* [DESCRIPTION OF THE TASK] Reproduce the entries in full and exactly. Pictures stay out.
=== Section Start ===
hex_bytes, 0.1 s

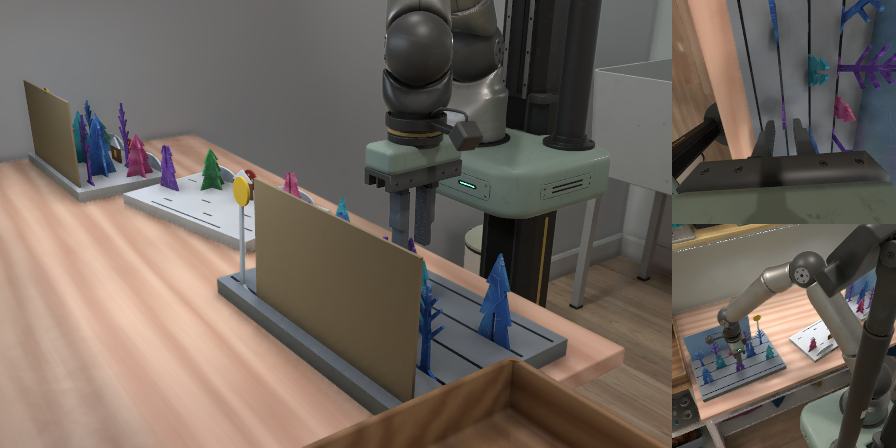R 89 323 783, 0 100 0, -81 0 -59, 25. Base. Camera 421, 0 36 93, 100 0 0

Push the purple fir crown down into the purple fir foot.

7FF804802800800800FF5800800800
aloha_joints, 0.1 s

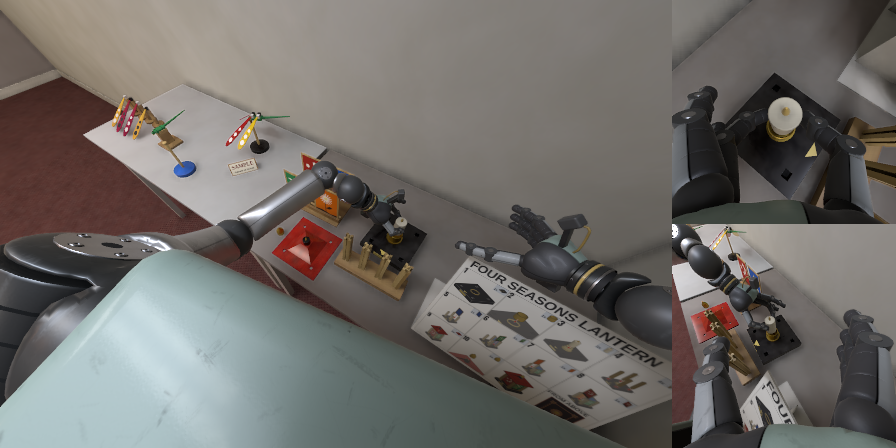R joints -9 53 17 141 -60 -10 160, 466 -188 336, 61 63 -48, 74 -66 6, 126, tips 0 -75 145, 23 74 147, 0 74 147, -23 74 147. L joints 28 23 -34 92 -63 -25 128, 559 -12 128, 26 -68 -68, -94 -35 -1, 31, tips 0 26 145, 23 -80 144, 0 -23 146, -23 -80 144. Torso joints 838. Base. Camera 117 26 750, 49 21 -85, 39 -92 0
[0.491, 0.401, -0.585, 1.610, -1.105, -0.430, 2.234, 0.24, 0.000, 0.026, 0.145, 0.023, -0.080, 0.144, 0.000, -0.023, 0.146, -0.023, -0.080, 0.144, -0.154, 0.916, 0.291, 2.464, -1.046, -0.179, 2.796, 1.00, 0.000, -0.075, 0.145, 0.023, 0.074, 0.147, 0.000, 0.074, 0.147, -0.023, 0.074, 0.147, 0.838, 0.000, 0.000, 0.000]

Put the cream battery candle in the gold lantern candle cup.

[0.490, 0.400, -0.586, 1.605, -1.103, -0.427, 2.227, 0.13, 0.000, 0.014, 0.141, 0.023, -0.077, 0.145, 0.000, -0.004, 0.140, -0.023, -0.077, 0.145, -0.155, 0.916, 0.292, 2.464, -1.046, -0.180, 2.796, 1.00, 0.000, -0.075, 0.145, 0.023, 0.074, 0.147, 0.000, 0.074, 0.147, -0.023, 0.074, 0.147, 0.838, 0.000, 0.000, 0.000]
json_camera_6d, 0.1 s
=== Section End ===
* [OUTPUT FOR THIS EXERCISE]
hex_bytes, 0.1 s

R 89 323 783, 0 100 0, -81 0 -59, 25. Base. Camera 421, 0 36 93, 100 0 0

Push the purple fir crown down into the purple fir foot.

7FF804802800800800FF5800800800
aloha_joints, 0.1 s

R joints -9 53 17 141 -60 -10 160, 466 -188 336, 61 63 -48, 74 -66 6, 126, tips 0 -75 145, 23 74 147, 0 74 147, -23 74 147. L joints 28 23 -34 92 -63 -25 128, 559 -12 128, 26 -68 -68, -94 -35 -1, 31, tips 0 26 145, 23 -80 144, 0 -23 146, -23 -80 144. Torso joints 838. Base. Camera 117 26 750, 49 21 -85, 39 -92 0
[0.491, 0.401, -0.585, 1.610, -1.105, -0.430, 2.234, 0.24, 0.000, 0.026, 0.145, 0.023, -0.080, 0.144, 0.000, -0.023, 0.146, -0.023, -0.080, 0.144, -0.154, 0.916, 0.291, 2.464, -1.046, -0.179, 2.796, 1.00, 0.000, -0.075, 0.145, 0.023, 0.074, 0.147, 0.000, 0.074, 0.147, -0.023, 0.074, 0.147, 0.838, 0.000, 0.000, 0.000]

Put the cream battery candle in the gold lantern candle cup.

[0.490, 0.400, -0.586, 1.605, -1.103, -0.427, 2.227, 0.13, 0.000, 0.014, 0.141, 0.023, -0.077, 0.145, 0.000, -0.004, 0.140, -0.023, -0.077, 0.145, -0.155, 0.916, 0.292, 2.464, -1.046, -0.180, 2.796, 1.00, 0.000, -0.075, 0.145, 0.023, 0.074, 0.147, 0.000, 0.074, 0.147, -0.023, 0.074, 0.147, 0.838, 0.000, 0.000, 0.000]
json_camera_6d, 0.1 s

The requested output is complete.